The military spending bill that Congress approved in October allocated $4.6 billion in the current fiscal year to support the initial fielding of the ground-based missiles. Recognizing the "challenges" involved in the attempt, the House and Senate members who negotiated the final bill approved an additional $200 million, and ordered the Pentagon to "fully fund this critical program" in next year's budget request.

The idea is to deploy 10 interceptor missiles initially, 6 in Alaska and 4 in California, to be supplemented later by another 10. Later still would come ship-based missiles that could hit enemy missiles as they lifted off and an airborne laser defense to intercept inbound warheads as they re-entered the atmosphere.

Right now, there are six missiles in silos in Alaska and one in California, with one more due in California by the end of the month, said Richard A. Lehner, a missile agency spokesman. None of those in place are operational.

Mr. Lehner said that despite the disappointment, Wednesday's event was not a total failure. He said "quite a bit" had been learned from the aborted test, which he called "a very good training exercise." He said the rocket that failed to rise could be used later. The target splashed down in the ocean some 3,000 miles from Kodiak, he said.

The Pentagon said it did not know whether the problem that stymied the launching was serious enough to cause major delays. Mr. Lehner said he could not predict when the cause of the weapon's shutdown might be determined. No other tests have been scheduled.

Wednesday's test was to have been the most advanced so far, Mr. Lehner said. The interceptor was equipped with the same type of booster rocket that the defense system is to use when it becomes operational, although a next-generation booster is already in the works.

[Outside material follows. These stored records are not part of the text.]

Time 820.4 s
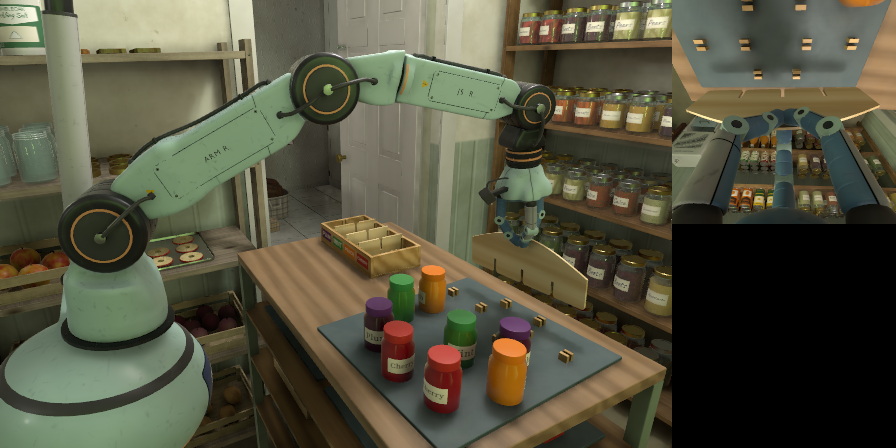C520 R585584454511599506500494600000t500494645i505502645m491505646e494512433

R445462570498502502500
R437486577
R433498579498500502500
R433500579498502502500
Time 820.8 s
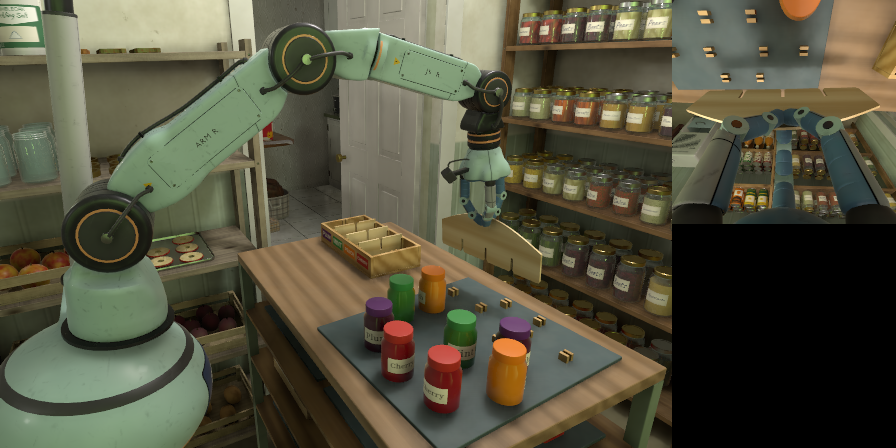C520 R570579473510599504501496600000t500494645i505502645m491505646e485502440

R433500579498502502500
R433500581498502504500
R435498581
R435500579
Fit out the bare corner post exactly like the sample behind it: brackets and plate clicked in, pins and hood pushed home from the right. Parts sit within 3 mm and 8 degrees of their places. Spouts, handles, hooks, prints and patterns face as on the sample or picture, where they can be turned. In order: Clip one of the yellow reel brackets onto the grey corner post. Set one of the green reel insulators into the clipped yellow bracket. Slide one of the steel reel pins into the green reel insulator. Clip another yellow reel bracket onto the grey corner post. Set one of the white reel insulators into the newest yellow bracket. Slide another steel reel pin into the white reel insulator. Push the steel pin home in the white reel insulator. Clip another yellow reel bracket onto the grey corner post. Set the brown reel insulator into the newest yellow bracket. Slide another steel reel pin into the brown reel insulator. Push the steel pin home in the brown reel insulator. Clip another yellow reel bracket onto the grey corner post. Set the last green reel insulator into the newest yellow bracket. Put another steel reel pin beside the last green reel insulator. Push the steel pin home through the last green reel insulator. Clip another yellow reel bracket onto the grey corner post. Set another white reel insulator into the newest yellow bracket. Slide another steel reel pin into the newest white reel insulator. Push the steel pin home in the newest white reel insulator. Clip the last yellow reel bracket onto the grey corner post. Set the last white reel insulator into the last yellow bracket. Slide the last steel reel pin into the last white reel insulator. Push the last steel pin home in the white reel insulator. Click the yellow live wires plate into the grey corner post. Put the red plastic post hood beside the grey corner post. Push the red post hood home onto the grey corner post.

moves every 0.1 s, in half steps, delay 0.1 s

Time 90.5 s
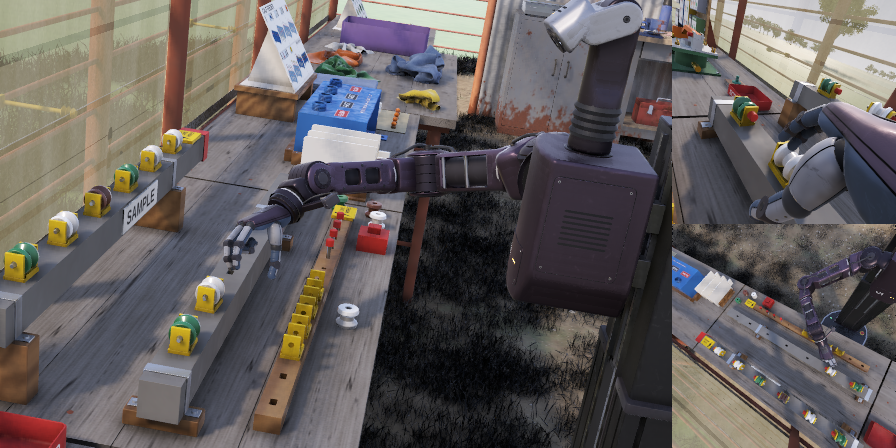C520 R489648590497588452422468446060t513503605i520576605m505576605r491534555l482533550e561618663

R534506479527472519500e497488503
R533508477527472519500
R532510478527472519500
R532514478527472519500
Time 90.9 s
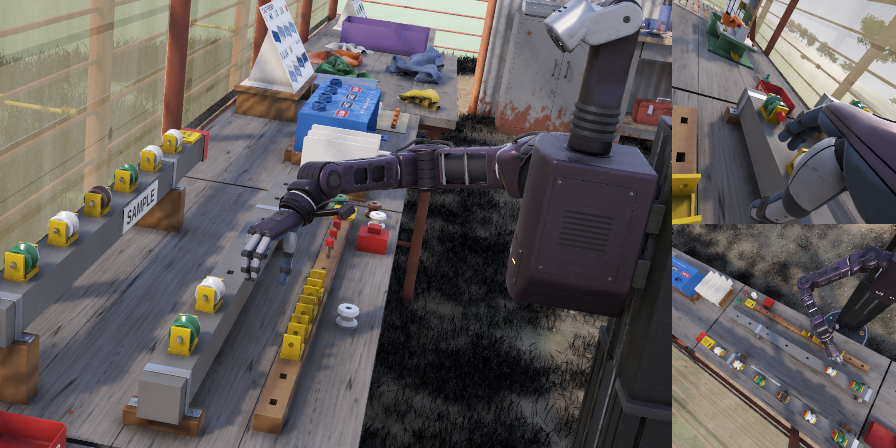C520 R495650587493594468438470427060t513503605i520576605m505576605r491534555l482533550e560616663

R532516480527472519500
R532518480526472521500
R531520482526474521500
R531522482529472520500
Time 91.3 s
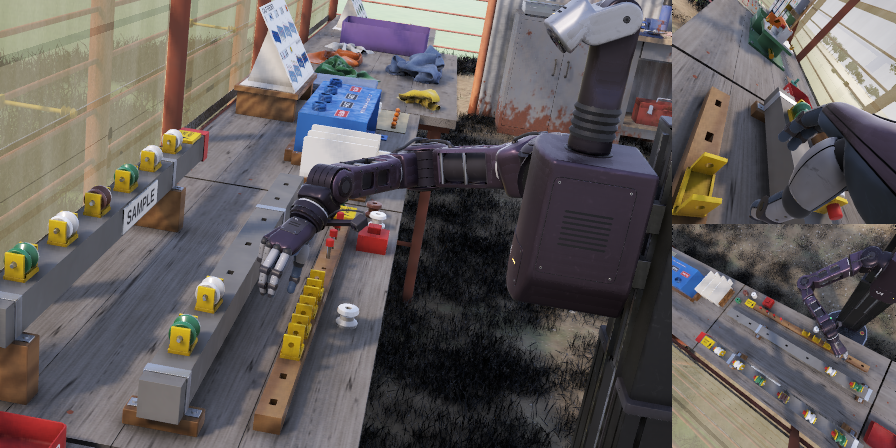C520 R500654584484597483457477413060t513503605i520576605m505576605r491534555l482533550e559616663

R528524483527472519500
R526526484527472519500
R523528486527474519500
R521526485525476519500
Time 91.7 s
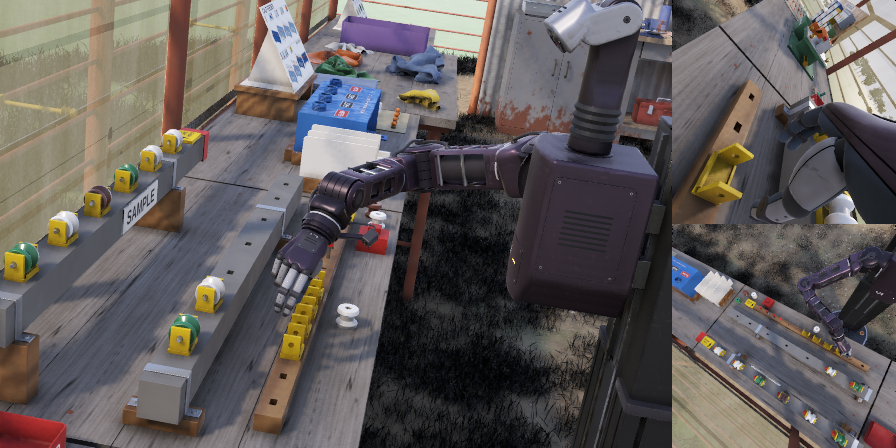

The agency says the tests are devised to answer specific questions and "to build confidence in the system that we are working to design." Although individual tests are expensive, Mr. Lehner said, fewer are necessary than with missiles of years past because of advanced modeling and simulation techniques.

The missile system under development is a scaled-down version of the so-called Star Wars defense envisioned by President Ronald Reagan two decades ago against a rain of missiles from the Soviet Union. But the end of the cold war made Mr. Reagan's original vision outdated.

President Bill Clinton's administration explored a much less advanced system. Mr. Bush pledged during the 2000 campaign to push for a scaled-down version of the Reagan plan. By walking away from the Anti-ballistic Missile treaty during his first term, Mr. Bush cleared the way for a deployment.

Mr. Lehner said there was no new target date for deployment of the system. In December 2002, Mr. Bush said he hoped it would be operational by September 2004. But by then, the program had fallen behind schedule by about 10 months.

In a report last March, the Government Accountability Office, an auditing arm of Congress, said that a first-generation booster built by Orbital Sciences Corporation that was being used in current flight tests had passed its early tests and could be produced, though it was uncertain whether enough could be built for the initial deployment.

A next-generation booster made by Lockheed Martin was having problems with its flight computers, and accidents at a factory making parts for the booster meant it would not be available for the initial deployment, the G.A.O. said.

On Monday, Boeing won a $928 million contract for the overall ground-based interceptor project.

Victoria Samson, an analyst at the Center for Defense Information, said the latest failure showed that the system was still "in a very rudimentary state," and that the missile agency had felt the need to rush the process. The center, founded by retired military officers, calls itself a "watchdog on wasteful defense spending."

Mr. Lehner said there had been no rush. "We took our time," he said. "This is a very deliberate process."